Tuesday 23rd April 2024
Tuesday 23rd April 2024
गृहपृष्ठNepalNew IGP Kshetri sets new police force reforms into motion 

New IGP Kshetri sets new police force reforms into motion 

In his two months of appointment, IGP Kshetri makes some visible changes in the Nepal Police

KATHMANDU: In less than two months of taking over the command of the Nepal Police, the Inspector General of Nepal Police (IGP) Shailesh Thapa Kshetri has pursued some visible reforms at the police force. Kshetri has been appointed as the IGP on July 7.

Following his appointment, new standards have been introduced to select police to serve in various peace missions of the United Nations. The standards now ensure seniority as a main criterion for the selection, ending the practice of getting the opportunity to serve in the mission based on political power and preferential treatment.   

The ‘UN Formed Police Unit (FPU) Selection Standards’ states, “Seniority will form a basis for the selection for all positions and the list of seniority will be based on the record of the Police Headquarters’ Human Resources and Administrative Department.”

The Nepal Army and the Armed Police Force have already begun the practice of selecting troops based on seniority.

The initiative taken by the new IGP Kshetri has offered hope among thousands of aspirants inside the Nepal Police so that they also get the opportunity to serve in UN missions abroad.

Some insiders say that the new step is a right direction towards developing a fair system that will end the practice of political pressure, influence and favoritism in the professional organization.  

The seniority is determined on the basis of recruitment date, promotion and performance evaluation. Such record is maintained by the Police Headquarters.

Abolishment of tradition of hanging IGP’s photo frame 

IGP Kshetri has also scrapped the tradition of hanging the IGP’s portrait picture on the wall of the Police Headquarters and other offices of the Nepal Police across the country.  Although there is no legal provision, the photo frame of the IGP on the wall of police offices used to be on display.  To implement the norm, the police headquarters used to issue a circular to all offices immediately after the appointment of a new IGP stating the size of the photo frame that should be hung on the police headquarter’s wall. However, such a circular was not issued after the appointment of Kshetri.   

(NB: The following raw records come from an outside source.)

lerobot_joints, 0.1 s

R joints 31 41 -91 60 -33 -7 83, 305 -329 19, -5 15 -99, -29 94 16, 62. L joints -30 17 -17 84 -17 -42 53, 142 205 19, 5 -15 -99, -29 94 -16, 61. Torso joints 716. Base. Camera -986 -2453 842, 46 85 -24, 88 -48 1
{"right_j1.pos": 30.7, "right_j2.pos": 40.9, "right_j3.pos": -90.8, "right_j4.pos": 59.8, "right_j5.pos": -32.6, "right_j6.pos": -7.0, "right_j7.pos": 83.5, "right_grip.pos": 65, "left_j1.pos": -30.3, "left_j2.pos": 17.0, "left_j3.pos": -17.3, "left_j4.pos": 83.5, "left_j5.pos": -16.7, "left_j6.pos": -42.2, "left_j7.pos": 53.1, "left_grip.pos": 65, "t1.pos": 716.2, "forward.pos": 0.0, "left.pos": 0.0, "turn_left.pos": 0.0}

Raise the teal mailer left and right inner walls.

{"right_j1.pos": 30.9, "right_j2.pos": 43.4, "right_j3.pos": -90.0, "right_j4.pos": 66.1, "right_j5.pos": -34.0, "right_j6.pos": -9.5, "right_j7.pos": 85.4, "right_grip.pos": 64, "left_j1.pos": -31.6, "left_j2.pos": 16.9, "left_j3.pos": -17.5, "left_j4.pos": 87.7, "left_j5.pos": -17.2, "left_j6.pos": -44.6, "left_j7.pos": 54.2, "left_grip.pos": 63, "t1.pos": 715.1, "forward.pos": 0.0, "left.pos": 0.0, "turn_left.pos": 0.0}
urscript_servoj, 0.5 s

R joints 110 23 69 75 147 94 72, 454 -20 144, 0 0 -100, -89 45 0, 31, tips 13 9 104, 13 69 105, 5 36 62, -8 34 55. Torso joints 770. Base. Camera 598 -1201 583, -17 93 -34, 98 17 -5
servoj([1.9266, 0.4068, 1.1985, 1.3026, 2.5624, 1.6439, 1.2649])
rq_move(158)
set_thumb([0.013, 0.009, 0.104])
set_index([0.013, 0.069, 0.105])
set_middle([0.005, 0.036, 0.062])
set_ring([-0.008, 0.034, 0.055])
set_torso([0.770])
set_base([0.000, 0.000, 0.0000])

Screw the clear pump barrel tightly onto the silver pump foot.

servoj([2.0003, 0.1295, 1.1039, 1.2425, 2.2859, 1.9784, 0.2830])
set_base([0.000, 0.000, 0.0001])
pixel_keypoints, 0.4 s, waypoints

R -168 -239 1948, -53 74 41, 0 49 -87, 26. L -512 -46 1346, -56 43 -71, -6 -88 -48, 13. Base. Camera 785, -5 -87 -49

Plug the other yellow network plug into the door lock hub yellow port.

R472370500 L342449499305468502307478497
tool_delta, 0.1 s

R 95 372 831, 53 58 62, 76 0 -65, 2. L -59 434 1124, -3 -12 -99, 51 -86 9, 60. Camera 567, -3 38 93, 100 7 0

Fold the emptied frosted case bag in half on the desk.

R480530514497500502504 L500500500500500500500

Nepal Police Spokesperson SSP Kuber Kadayat said that the headquarters has not issued any circular to police offices to hand the portrait of the IGP. Police offices are not required to hang the photo of the newly appointed IGP as there has not been any circular to continue the tradition. The tradition— which has nothing to do with the professional service of the organization— has now ended after the new IGP did not show any interest in continuing it.

According to a source at the Police Headquarters, IGP Kshetri has decided to not use the motorcade for the escort as well as display his photo in any office except in the website of the Nepal Police.

While the organizational and professional reforms have been lauded, experts have called for a focus in leadership in maintaining law and order, preventing crime and strengthening good governance.

The police force has long been drawing criticisms for the death of detainees after their detention, nexus between the police and criminal groups for smuggling and carelessness on investigation of criminal cases. Experts underline the need for the new IGP Kshetri’s focus on addressing the shortcomings that risk eroding the trust of the public toward the law enforcement agency.

As IGP Kshetri has two years to lead the Nepal Police, he is able to undertake many reforms at the organization. Impressed with his track record of competence and professionalism, KP Sharma Oli-led government has appointed Kshetri as the IGP. Kshetri also enjoys the government’s support to unleash reforms at the Nepal Police.